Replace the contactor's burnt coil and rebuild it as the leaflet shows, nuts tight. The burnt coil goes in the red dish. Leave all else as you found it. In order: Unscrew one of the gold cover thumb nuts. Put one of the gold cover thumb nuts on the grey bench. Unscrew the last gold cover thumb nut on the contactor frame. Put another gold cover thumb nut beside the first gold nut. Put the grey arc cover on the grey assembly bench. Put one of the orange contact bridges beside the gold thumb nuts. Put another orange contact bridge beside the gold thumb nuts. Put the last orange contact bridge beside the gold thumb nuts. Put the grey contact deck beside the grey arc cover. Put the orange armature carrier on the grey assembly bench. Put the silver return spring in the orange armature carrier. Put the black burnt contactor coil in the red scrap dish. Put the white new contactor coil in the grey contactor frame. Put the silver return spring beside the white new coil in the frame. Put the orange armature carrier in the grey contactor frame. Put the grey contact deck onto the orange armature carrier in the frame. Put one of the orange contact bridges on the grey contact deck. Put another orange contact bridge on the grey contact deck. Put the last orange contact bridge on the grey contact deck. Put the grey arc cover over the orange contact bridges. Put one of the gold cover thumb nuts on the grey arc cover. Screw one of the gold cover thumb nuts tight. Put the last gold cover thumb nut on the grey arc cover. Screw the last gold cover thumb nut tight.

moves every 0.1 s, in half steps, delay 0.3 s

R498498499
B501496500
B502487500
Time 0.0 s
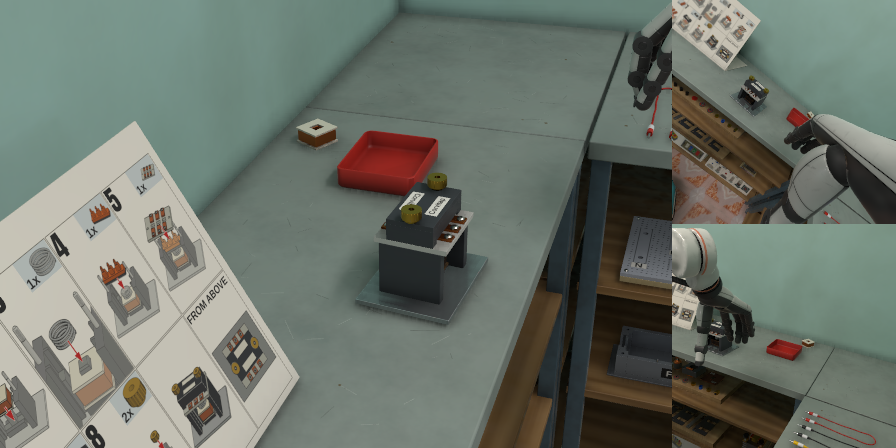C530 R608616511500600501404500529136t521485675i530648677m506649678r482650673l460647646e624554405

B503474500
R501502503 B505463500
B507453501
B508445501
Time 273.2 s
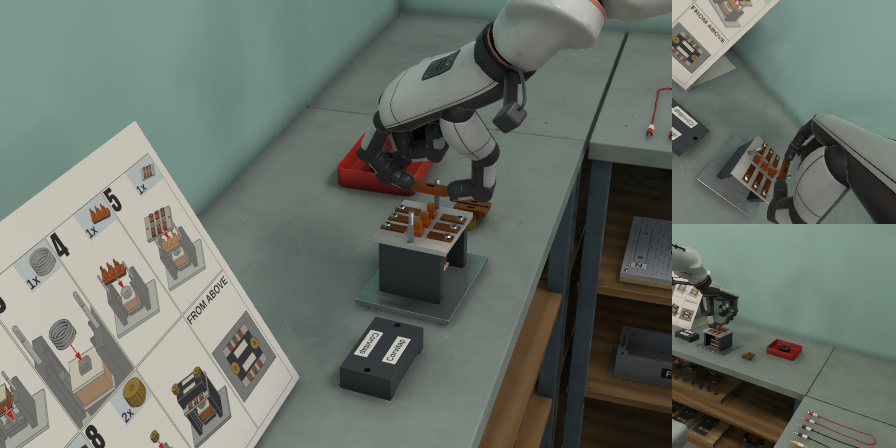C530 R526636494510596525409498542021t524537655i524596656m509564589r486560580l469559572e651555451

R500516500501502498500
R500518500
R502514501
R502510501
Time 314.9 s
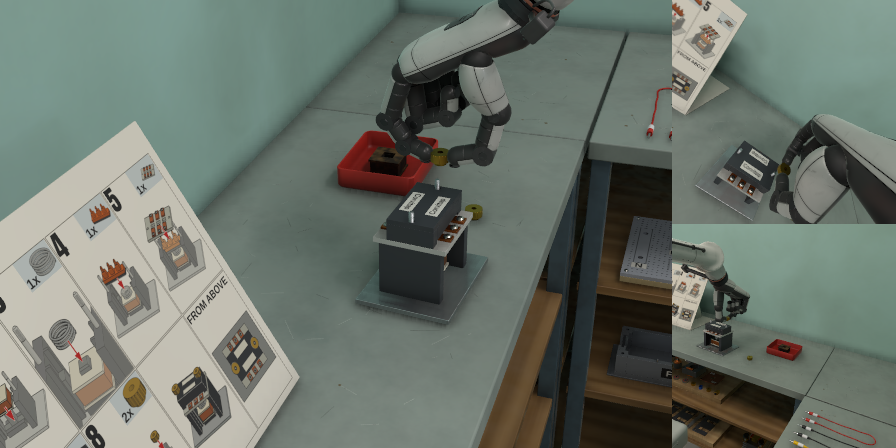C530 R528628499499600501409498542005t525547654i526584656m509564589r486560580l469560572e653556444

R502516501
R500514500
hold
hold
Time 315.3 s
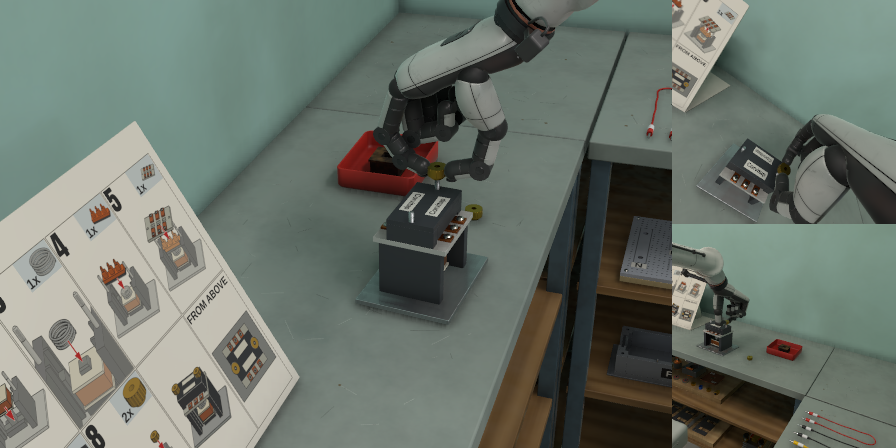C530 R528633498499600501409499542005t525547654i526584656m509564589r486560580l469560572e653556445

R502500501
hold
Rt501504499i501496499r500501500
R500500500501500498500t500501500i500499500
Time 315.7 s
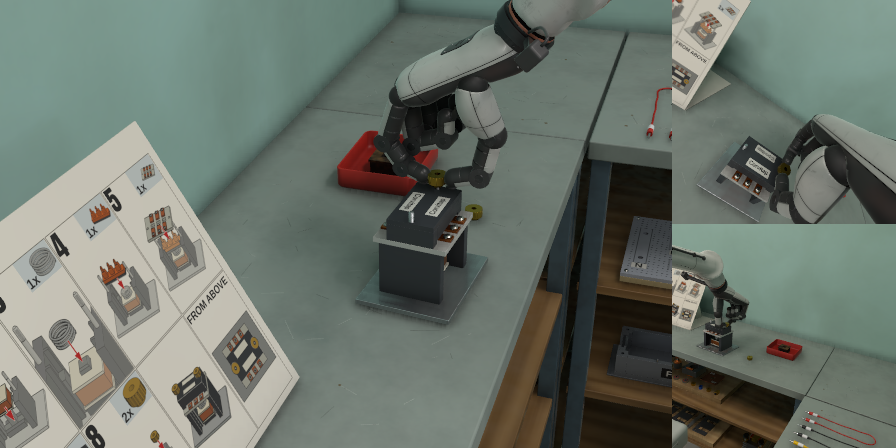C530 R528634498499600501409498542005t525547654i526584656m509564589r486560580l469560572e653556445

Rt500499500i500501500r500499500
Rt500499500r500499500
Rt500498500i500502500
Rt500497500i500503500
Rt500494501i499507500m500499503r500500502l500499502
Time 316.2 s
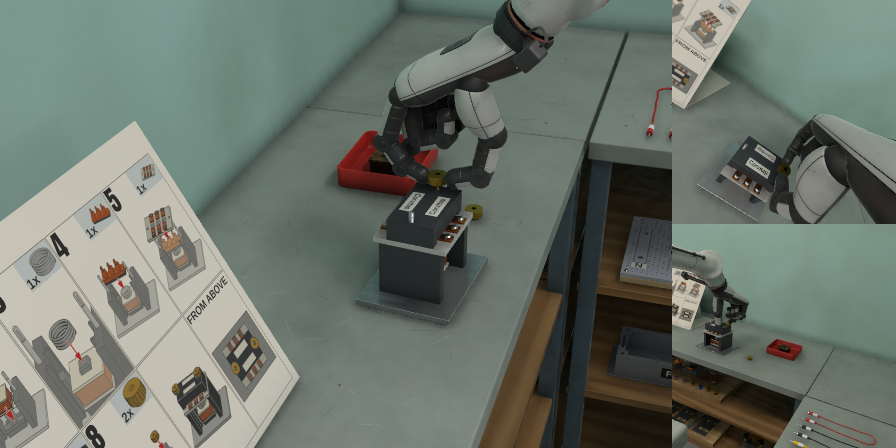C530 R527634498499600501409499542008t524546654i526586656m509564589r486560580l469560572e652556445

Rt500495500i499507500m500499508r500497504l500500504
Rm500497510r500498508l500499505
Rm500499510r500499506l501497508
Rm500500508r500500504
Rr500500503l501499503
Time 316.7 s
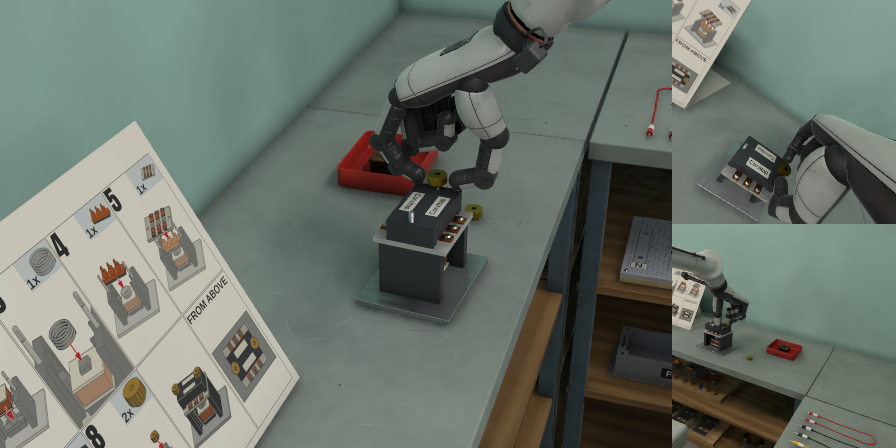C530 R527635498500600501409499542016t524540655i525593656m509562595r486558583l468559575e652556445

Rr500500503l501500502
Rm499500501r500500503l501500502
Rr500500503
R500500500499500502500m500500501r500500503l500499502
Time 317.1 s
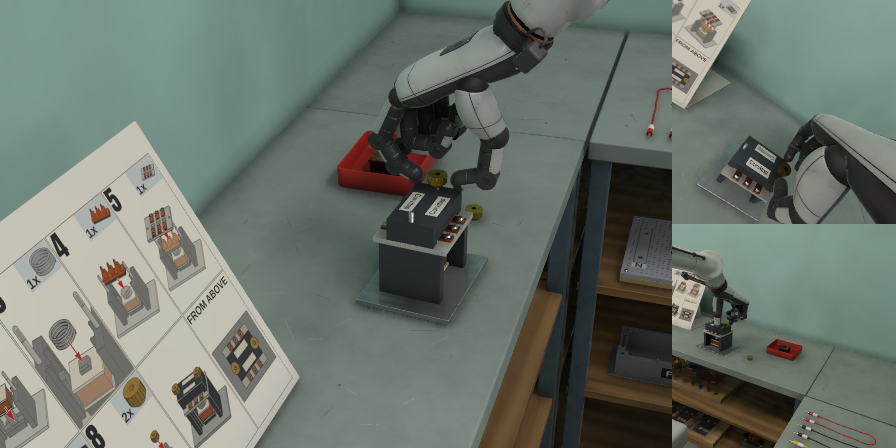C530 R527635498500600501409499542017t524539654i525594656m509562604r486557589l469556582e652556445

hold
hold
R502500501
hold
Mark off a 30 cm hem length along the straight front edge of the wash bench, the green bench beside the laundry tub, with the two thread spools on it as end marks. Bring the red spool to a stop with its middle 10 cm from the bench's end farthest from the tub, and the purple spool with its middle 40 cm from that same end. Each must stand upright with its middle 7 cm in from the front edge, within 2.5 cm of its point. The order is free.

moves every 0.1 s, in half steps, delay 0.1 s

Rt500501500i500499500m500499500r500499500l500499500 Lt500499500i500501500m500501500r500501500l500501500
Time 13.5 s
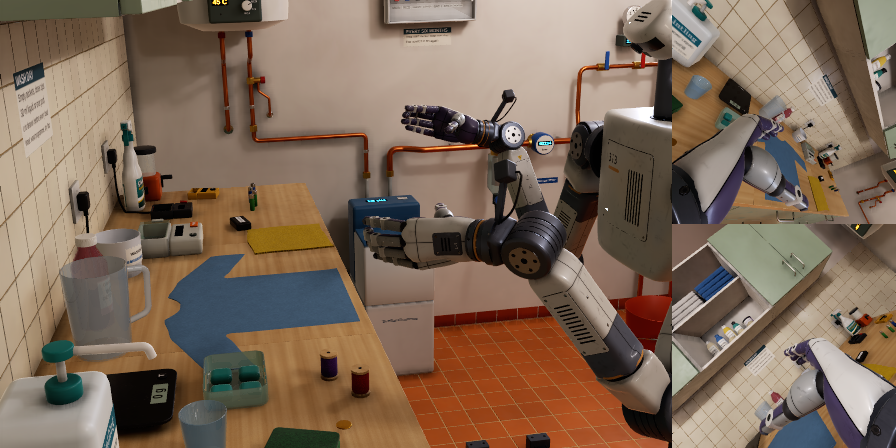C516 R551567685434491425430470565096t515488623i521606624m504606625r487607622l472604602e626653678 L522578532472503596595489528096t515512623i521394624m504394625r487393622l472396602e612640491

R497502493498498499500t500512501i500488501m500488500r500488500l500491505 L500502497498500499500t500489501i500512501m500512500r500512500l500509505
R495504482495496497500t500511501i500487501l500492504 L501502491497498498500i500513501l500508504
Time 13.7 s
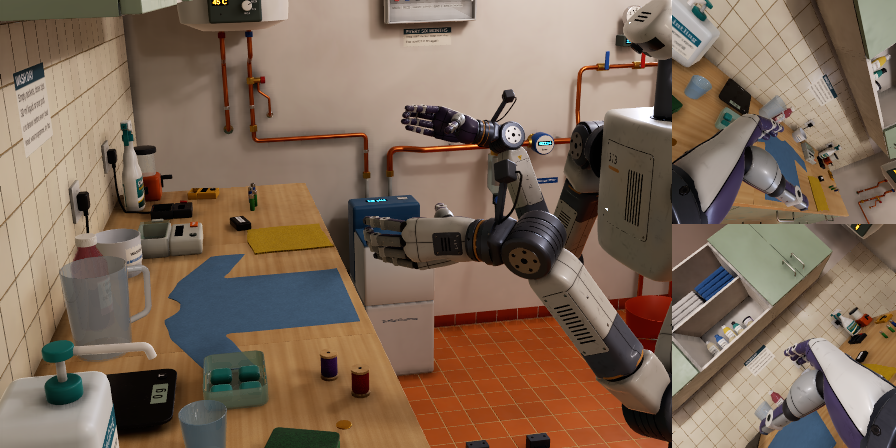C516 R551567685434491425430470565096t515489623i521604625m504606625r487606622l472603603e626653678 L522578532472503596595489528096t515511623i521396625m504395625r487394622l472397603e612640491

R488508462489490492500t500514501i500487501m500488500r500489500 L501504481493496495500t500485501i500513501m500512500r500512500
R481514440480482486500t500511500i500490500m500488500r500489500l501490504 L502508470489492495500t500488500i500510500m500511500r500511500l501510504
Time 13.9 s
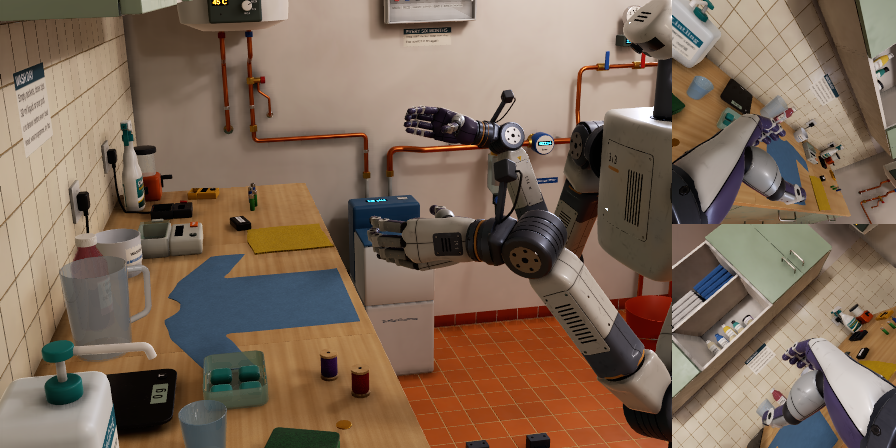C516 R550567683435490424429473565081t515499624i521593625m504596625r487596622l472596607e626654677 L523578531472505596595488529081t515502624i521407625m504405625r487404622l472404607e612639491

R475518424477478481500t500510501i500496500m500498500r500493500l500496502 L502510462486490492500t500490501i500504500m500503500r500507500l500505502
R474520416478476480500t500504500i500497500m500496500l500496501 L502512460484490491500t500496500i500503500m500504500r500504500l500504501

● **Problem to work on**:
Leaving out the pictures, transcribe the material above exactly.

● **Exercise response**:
Replace the contactor's burnt coil and rebuild it as the leaflet shows, nuts tight. The burnt coil goes in the red dish. Leave all else as you found it. In order: Unscrew one of the gold cover thumb nuts. Put one of the gold cover thumb nuts on the grey bench. Unscrew the last gold cover thumb nut on the contactor frame. Put another gold cover thumb nut beside the first gold nut. Put the grey arc cover on the grey assembly bench. Put one of the orange contact bridges beside the gold thumb nuts. Put another orange contact bridge beside the gold thumb nuts. Put the last orange contact bridge beside the gold thumb nuts. Put the grey contact deck beside the grey arc cover. Put the orange armature carrier on the grey assembly bench. Put the silver return spring in the orange armature carrier. Put the black burnt contactor coil in the red scrap dish. Put the white new contactor coil in the grey contactor frame. Put the silver return spring beside the white new coil in the frame. Put the orange armature carrier in the grey contactor frame. Put the grey contact deck onto the orange armature carrier in the frame. Put one of the orange contact bridges on the grey contact deck. Put another orange contact bridge on the grey contact deck. Put the last orange contact bridge on the grey contact deck. Put the grey arc cover over the orange contact bridges. Put one of the gold cover thumb nuts on the grey arc cover. Screw one of the gold cover thumb nuts tight. Put the last gold cover thumb nut on the grey arc cover. Screw the last gold cover thumb nut tight.

moves every 0.1 s, in half steps, delay 0.3 s

R498498499
B501496500
B502487500
Time 0.0 s
C530 R608616511500600501404500529136t521485675i530648677m506649678r482650673l460647646e624554405

B503474500
R501502503 B505463500
B507453501
B508445501
Time 273.2 s
C530 R526636494510596525409498542021t524537655i524596656m509564589r486560580l469559572e651555451

R500516500501502498500
R500518500
R502514501
R502510501
Time 314.9 s
C530 R528628499499600501409498542005t525547654i526584656m509564589r486560580l469560572e653556444

R502516501
R500514500
hold
hold
Time 315.3 s
C530 R528633498499600501409499542005t525547654i526584656m509564589r486560580l469560572e653556445

R502500501
hold
Rt501504499i501496499r500501500
R500500500501500498500t500501500i500499500
Time 315.7 s
C530 R528634498499600501409498542005t525547654i526584656m509564589r486560580l469560572e653556445

Rt500499500i500501500r500499500
Rt500499500r500499500
Rt500498500i500502500
Rt500497500i500503500
Rt500494501i499507500m500499503r500500502l500499502
Time 316.2 s
C530 R527634498499600501409499542008t524546654i526586656m509564589r486560580l469560572e652556445

Rt500495500i499507500m500499508r500497504l500500504
Rm500497510r500498508l500499505
Rm500499510r500499506l501497508
Rm500500508r500500504
Rr500500503l501499503
Time 316.7 s
C530 R527635498500600501409499542016t524540655i525593656m509562595r486558583l468559575e652556445

Rr500500503l501500502
Rm499500501r500500503l501500502
Rr500500503
R500500500499500502500m500500501r500500503l500499502
Time 317.1 s
C530 R527635498500600501409499542017t524539654i525594656m509562604r486557589l469556582e652556445

hold
hold
R502500501
hold
Mark off a 30 cm hem length along the straight front edge of the wash bench, the green bench beside the laundry tub, with the two thread spools on it as end marks. Bring the red spool to a stop with its middle 10 cm from the bench's end farthest from the tub, and the purple spool with its middle 40 cm from that same end. Each must stand upright with its middle 7 cm in from the front edge, within 2.5 cm of its point. The order is free.

moves every 0.1 s, in half steps, delay 0.1 s

Rt500501500i500499500m500499500r500499500l500499500 Lt500499500i500501500m500501500r500501500l500501500
Time 13.5 s
C516 R551567685434491425430470565096t515488623i521606624m504606625r487607622l472604602e626653678 L522578532472503596595489528096t515512623i521394624m504394625r487393622l472396602e612640491

R497502493498498499500t500512501i500488501m500488500r500488500l500491505 L500502497498500499500t500489501i500512501m500512500r500512500l500509505
R495504482495496497500t500511501i500487501l500492504 L501502491497498498500i500513501l500508504
Time 13.7 s
C516 R551567685434491425430470565096t515489623i521604625m504606625r487606622l472603603e626653678 L522578532472503596595489528096t515511623i521396625m504395625r487394622l472397603e612640491

R488508462489490492500t500514501i500487501m500488500r500489500 L501504481493496495500t500485501i500513501m500512500r500512500
R481514440480482486500t500511500i500490500m500488500r500489500l501490504 L502508470489492495500t500488500i500510500m500511500r500511500l501510504
Time 13.9 s
C516 R550567683435490424429473565081t515499624i521593625m504596625r487596622l472596607e626654677 L523578531472505596595488529081t515502624i521407625m504405625r487404622l472404607e612639491

R475518424477478481500t500510501i500496500m500498500r500493500l500496502 L502510462486490492500t500490501i500504500m500503500r500507500l500505502
R474520416478476480500t500504500i500497500m500496500l500496501 L502512460484490491500t500496500i500503500m500504500r500504500l500504501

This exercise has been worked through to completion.